Regelmäßig tauchen auf dem Bildschirm Schauspielerinnen und Schauspieler auf, die ehemals fest engagiert waren in kleineren und größeren Theater-Ensembles - gerade etwa Nina Gummich in der dritten "Charité"-Staffel (zuletzt fest im Ensemble vom Potsdamer Hans-Otto-Theater), im Kölner "Tatort" Ulrike Krumbiegel (ehedem am Deutschen Theater in Berlin), oder (auch in einer "Charité"-Folge) Johanna Link, die in Konstanz engagiert war; Bernhard Schütz war eine der Säulen von Frank Castorfs Volksbühne, Hilmar Eichhorn verließ gerade das "neue theater" in Halle in Richtung Rente.
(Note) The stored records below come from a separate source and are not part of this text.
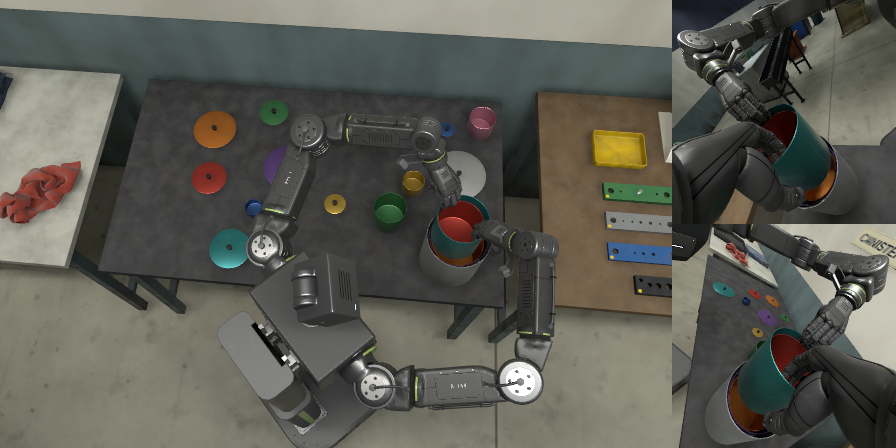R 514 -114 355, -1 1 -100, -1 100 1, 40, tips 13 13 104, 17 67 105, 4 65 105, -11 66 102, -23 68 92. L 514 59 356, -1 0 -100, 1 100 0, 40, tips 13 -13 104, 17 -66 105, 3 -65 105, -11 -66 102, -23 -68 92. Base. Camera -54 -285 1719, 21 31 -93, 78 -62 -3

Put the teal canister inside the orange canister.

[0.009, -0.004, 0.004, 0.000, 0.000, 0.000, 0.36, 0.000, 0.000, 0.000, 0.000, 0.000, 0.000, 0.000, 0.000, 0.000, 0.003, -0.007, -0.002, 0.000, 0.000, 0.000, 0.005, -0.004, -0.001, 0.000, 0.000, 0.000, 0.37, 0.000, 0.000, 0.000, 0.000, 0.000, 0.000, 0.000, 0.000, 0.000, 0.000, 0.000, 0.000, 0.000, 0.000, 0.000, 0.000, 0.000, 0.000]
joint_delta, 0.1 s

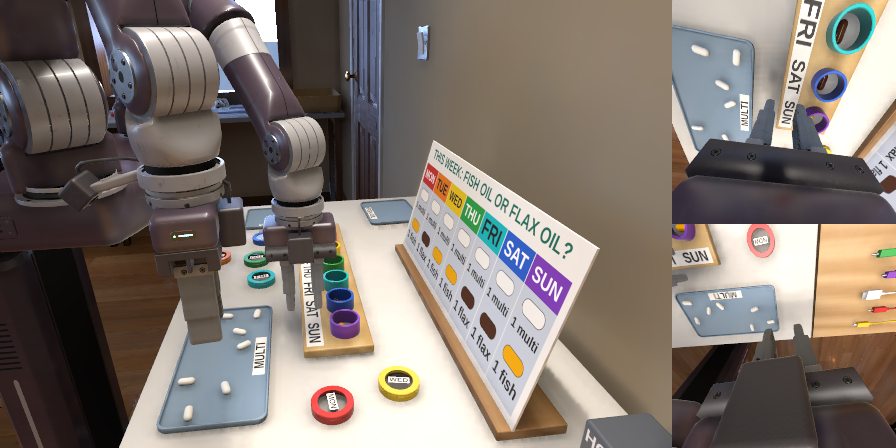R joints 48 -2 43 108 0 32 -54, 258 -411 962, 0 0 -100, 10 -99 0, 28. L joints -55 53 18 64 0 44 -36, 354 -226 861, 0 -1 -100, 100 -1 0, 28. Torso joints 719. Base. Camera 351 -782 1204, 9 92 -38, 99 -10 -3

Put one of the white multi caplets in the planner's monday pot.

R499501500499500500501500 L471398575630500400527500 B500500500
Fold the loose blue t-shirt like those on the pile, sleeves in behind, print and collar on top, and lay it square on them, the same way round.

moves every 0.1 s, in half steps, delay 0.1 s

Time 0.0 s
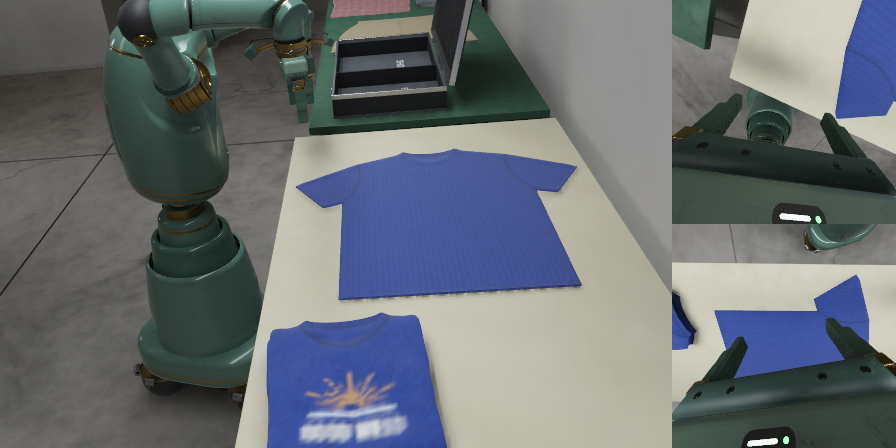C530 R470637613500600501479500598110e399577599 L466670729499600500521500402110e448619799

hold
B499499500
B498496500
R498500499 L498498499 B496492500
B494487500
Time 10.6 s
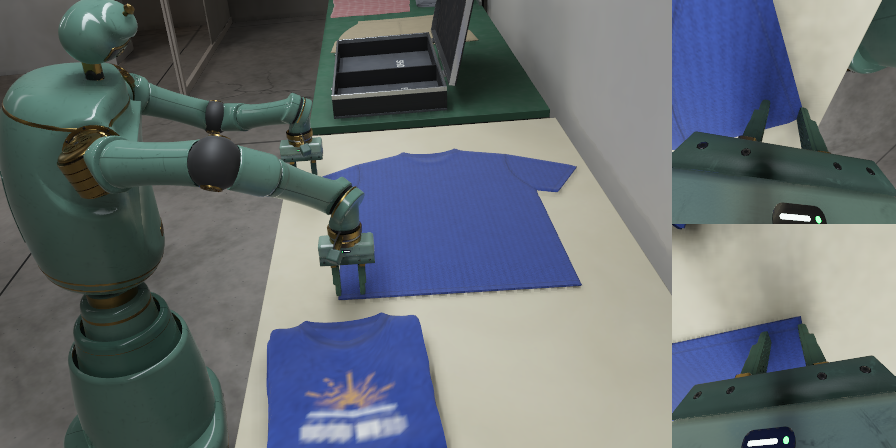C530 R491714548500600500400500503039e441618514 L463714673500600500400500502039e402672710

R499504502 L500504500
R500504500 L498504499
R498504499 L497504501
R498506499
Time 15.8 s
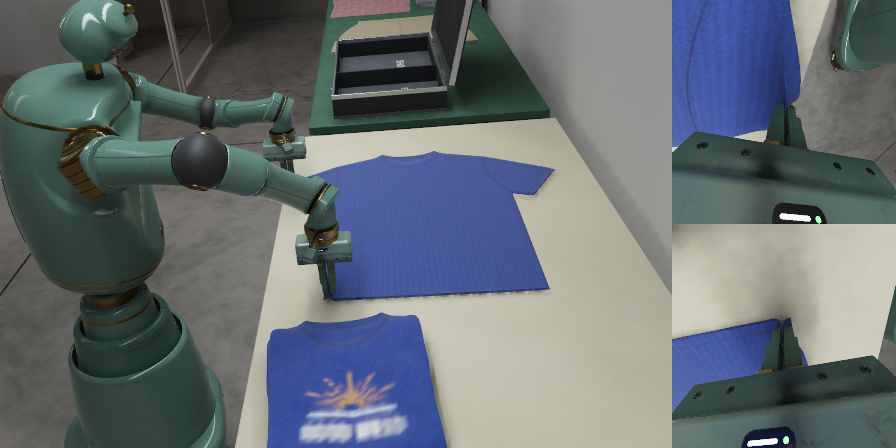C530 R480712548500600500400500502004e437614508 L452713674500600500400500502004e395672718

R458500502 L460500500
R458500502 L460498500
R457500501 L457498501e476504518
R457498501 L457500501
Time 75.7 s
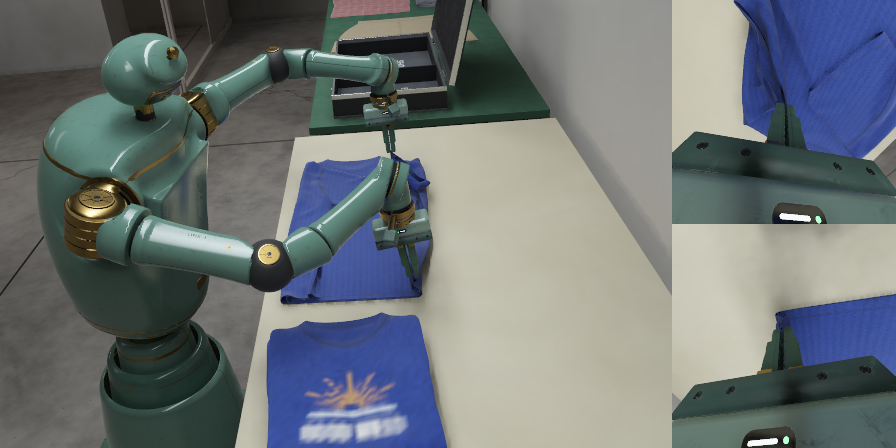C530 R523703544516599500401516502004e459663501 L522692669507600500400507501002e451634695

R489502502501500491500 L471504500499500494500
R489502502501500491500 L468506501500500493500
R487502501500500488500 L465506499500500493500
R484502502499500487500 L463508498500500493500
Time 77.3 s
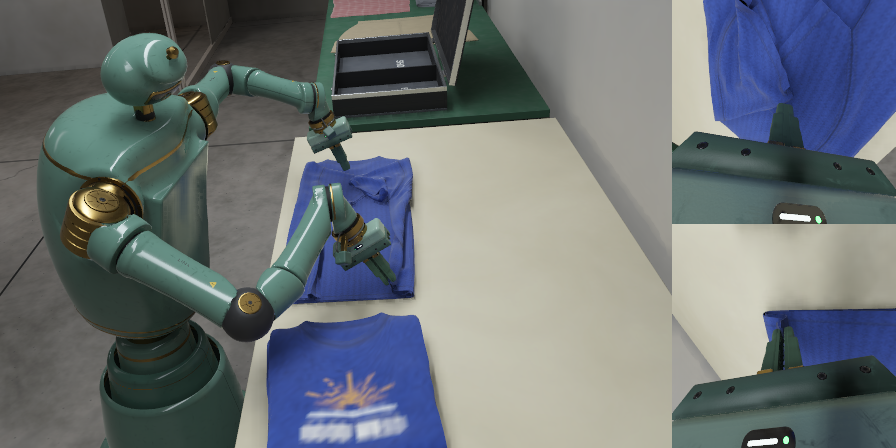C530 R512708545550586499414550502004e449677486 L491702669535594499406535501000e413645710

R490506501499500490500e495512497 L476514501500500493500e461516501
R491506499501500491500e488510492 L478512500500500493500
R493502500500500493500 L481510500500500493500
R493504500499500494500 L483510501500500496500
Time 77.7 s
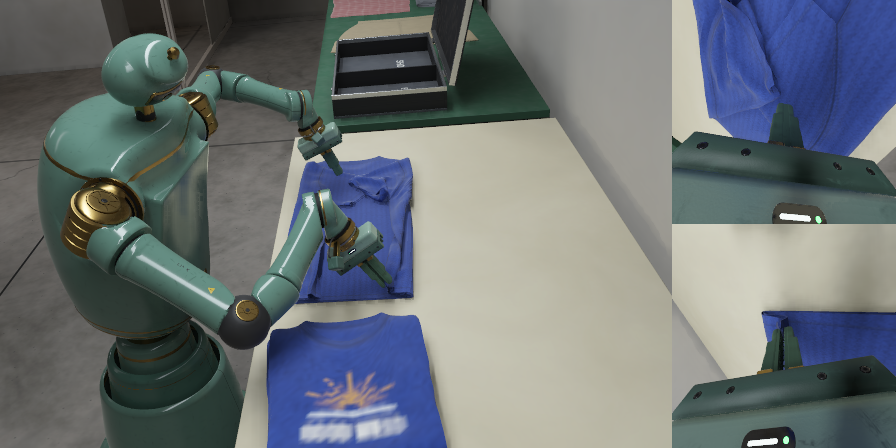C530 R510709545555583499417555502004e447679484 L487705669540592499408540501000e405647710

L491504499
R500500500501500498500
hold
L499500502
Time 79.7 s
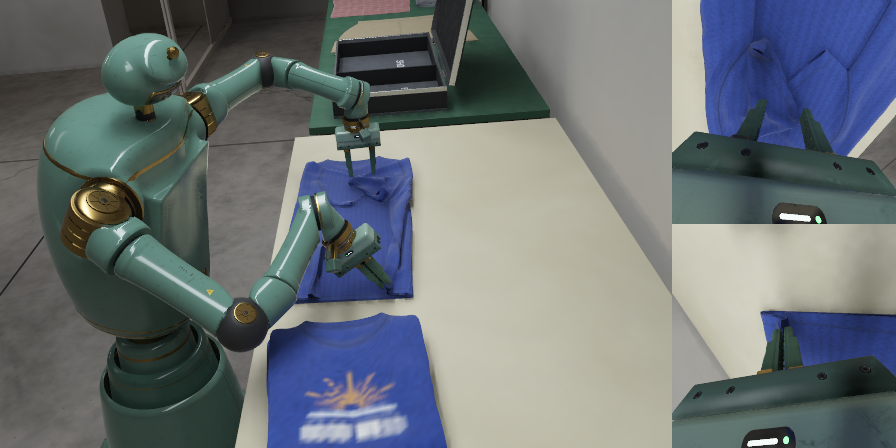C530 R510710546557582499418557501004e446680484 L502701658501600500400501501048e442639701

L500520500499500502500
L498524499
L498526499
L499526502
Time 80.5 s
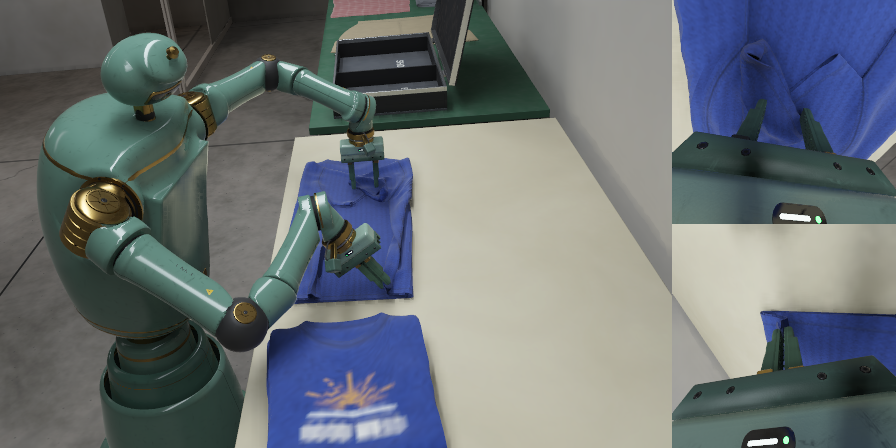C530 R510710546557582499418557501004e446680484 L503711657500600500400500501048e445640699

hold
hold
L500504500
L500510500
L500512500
Sie sind so etwas wie Stammgäste. Einige, wie Schütz, der erwähnte Thomas Thieme (zuletzt an der Berliner Schaubühne) oder die einstige Zadek-Schauspielerin Mechthild Grossmann (jetzt "Staatsanwältin" beim "Tatort" in Münster), haben mittlerweile sehr grundsätzlich Abschied vom Theater genommen; was immer schade ist.
Unterschiedliche Karrierewege
Wer allerdings in jüngerer und jüngster Zeit das Schauspielstudium abgeschlossen hat, begibt sich mittlerweile ganz selbstverständlich auf die unterschiedlichen Karriere-Wege – zwischen Bühne, Fernsehen und Film, und mit Agentur für möglichst alles. In der Pandemie ist diese Vielfalt und Vielseitigkeit ein echter Strohhalm, oft ein Rettungsring - gerade, so beklagen schon Betreiber freier Theater wie der Münchner Jochen Schölch, drängen Schauspielerinnen und Schauspieler mit enormer Überlebensenergie in die letzten noch unbeschränkten Bereiche aktueller Medien-Produktion, etwa ins Fernsehen, das ja unter strengsten Hygieneregeln (und anders als die trotz strengster Regeln geschlossenen Theater!) weiter produzieren darf. Die Folgen sind in keiner Hinsicht absehbar – sie werden aber den Druck auf den Markt, in dem freie Schauspielerinnen und Schauspieler agieren, auf Dauer und in schwer erträglicher Weise erhöhen. Wer weiter spielen will, weil sie oder er halt spielen muss, braucht weiterhin starke Nerven, ein dickes Fell – und Unterstützung, jeder Art und woher auch immer.